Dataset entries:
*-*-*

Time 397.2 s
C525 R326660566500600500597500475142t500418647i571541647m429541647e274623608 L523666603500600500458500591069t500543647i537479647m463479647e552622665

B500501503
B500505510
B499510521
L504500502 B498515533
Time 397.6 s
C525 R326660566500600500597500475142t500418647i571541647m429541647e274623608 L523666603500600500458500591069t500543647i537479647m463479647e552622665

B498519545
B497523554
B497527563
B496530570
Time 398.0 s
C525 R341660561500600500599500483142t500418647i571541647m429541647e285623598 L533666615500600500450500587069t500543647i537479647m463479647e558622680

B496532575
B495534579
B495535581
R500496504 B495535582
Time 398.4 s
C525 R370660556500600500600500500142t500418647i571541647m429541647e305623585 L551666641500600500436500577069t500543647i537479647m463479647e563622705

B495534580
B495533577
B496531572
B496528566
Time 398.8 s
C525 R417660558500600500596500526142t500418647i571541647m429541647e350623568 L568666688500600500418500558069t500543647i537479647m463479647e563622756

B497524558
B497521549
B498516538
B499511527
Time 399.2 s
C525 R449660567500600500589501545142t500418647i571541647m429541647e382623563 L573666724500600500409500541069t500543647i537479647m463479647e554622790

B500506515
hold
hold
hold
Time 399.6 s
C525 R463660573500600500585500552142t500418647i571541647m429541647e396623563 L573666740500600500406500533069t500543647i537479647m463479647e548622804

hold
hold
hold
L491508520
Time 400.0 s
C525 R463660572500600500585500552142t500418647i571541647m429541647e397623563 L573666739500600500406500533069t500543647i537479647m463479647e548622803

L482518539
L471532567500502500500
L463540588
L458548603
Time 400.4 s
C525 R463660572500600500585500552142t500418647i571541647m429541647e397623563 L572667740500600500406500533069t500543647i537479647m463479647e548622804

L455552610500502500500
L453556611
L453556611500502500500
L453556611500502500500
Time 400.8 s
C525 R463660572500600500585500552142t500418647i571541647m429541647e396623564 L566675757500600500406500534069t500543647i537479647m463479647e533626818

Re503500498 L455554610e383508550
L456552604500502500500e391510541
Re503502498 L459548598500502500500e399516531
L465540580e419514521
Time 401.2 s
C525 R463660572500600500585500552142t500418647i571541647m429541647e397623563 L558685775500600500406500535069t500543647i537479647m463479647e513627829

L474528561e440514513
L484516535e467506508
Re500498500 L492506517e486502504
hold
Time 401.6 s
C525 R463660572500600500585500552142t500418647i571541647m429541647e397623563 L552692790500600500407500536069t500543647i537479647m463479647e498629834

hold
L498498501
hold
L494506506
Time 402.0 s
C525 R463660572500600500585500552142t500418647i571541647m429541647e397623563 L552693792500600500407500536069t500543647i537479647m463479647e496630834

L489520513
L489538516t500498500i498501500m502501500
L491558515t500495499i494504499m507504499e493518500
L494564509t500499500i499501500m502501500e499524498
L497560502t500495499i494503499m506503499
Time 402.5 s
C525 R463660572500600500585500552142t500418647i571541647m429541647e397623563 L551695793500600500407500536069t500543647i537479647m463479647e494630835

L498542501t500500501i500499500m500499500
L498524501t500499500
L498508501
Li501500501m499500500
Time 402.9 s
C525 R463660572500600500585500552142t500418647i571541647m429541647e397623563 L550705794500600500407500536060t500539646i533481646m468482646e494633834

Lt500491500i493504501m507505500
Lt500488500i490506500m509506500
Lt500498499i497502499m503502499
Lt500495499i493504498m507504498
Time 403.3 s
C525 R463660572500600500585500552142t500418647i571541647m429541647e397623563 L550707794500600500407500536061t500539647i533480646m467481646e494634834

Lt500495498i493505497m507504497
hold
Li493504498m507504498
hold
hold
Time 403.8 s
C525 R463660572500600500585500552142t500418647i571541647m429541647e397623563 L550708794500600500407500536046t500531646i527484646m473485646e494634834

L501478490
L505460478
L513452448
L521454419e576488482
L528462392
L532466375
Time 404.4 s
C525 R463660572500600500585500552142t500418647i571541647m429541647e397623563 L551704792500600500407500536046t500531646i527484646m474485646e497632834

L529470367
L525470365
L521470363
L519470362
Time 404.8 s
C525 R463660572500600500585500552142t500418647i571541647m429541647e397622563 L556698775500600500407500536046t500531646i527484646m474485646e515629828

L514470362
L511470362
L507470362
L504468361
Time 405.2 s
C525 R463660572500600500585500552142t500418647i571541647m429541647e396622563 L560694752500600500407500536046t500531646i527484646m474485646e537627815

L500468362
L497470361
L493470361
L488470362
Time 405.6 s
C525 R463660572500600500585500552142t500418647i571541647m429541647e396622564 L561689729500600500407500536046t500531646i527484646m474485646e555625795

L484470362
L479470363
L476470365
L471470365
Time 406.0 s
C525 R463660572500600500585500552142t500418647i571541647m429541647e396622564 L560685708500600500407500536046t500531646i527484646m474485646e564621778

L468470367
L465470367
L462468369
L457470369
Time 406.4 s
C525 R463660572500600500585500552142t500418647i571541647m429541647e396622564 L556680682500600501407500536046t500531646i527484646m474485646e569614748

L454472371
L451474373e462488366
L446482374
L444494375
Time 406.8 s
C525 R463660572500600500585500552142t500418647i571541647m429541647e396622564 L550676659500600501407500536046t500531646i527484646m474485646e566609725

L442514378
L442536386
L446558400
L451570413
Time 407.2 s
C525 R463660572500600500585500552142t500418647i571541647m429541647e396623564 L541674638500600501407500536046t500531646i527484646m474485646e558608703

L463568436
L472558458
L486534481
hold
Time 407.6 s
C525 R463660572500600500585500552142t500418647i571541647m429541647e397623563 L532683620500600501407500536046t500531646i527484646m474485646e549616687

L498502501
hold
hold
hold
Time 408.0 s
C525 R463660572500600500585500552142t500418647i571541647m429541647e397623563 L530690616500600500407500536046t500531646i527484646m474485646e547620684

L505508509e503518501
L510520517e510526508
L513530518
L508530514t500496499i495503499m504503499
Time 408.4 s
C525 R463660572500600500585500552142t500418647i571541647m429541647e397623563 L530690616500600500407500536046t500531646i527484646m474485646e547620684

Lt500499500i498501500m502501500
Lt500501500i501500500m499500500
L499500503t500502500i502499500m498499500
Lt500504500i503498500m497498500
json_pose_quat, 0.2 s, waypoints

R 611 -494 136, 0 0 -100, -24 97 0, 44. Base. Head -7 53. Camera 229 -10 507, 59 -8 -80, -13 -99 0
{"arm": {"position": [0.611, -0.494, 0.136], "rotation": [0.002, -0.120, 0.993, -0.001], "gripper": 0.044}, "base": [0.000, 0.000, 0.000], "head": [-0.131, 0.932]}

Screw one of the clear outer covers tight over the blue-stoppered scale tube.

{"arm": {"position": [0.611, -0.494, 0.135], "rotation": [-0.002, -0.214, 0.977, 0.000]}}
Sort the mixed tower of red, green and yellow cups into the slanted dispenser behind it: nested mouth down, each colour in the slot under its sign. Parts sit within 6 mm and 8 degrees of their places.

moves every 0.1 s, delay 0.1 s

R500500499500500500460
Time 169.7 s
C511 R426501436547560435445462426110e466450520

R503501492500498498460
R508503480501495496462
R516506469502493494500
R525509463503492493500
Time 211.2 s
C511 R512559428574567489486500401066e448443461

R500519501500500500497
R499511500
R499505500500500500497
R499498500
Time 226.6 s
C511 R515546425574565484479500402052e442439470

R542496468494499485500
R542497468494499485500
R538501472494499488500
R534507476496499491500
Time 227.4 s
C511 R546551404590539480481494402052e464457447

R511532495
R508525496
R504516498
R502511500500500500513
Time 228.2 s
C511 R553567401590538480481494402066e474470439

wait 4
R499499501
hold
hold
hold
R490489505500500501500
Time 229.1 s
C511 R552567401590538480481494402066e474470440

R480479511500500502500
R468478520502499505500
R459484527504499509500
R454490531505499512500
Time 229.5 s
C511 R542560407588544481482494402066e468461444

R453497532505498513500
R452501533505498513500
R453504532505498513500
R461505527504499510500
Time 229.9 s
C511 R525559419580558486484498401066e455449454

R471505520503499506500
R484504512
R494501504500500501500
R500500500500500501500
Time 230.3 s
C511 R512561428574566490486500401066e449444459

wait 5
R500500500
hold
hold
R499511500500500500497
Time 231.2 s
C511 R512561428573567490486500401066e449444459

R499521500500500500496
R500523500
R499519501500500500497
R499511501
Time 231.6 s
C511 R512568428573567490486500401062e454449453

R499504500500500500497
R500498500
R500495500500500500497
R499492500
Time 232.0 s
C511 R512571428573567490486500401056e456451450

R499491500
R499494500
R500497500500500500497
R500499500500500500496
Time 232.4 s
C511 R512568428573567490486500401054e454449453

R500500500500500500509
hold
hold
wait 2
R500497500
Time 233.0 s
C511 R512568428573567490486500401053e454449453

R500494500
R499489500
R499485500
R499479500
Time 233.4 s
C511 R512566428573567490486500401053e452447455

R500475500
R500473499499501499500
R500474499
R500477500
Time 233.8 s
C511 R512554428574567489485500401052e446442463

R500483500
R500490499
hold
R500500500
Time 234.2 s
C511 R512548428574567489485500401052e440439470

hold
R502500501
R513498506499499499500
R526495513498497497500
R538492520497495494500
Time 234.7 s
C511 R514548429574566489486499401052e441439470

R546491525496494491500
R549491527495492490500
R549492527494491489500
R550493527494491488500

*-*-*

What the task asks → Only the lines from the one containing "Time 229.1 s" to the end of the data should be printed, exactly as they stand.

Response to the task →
Time 229.1 s
C511 R552567401590538480481494402066e474470440

R480479511500500502500
R468478520502499505500
R459484527504499509500
R454490531505499512500
Time 229.5 s
C511 R542560407588544481482494402066e468461444

R453497532505498513500
R452501533505498513500
R453504532505498513500
R461505527504499510500
Time 229.9 s
C511 R525559419580558486484498401066e455449454

R471505520503499506500
R484504512
R494501504500500501500
R500500500500500501500
Time 230.3 s
C511 R512561428574566490486500401066e449444459

wait 5
R500500500
hold
hold
R499511500500500500497
Time 231.2 s
C511 R512561428573567490486500401066e449444459

R499521500500500500496
R500523500
R499519501500500500497
R499511501
Time 231.6 s
C511 R512568428573567490486500401062e454449453

R499504500500500500497
R500498500
R500495500500500500497
R499492500
Time 232.0 s
C511 R512571428573567490486500401056e456451450

R499491500
R499494500
R500497500500500500497
R500499500500500500496
Time 232.4 s
C511 R512568428573567490486500401054e454449453

R500500500500500500509
hold
hold
wait 2
R500497500
Time 233.0 s
C511 R512568428573567490486500401053e454449453

R500494500
R499489500
R499485500
R499479500
Time 233.4 s
C511 R512566428573567490486500401053e452447455

R500475500
R500473499499501499500
R500474499
R500477500
Time 233.8 s
C511 R512554428574567489485500401052e446442463

R500483500
R500490499
hold
R500500500
Time 234.2 s
C511 R512548428574567489485500401052e440439470

hold
R502500501
R513498506499499499500
R526495513498497497500
R538492520497495494500
Time 234.7 s
C511 R514548429574566489486499401052e441439470

R546491525496494491500
R549491527495492490500
R549492527494491489500
R550493527494491488500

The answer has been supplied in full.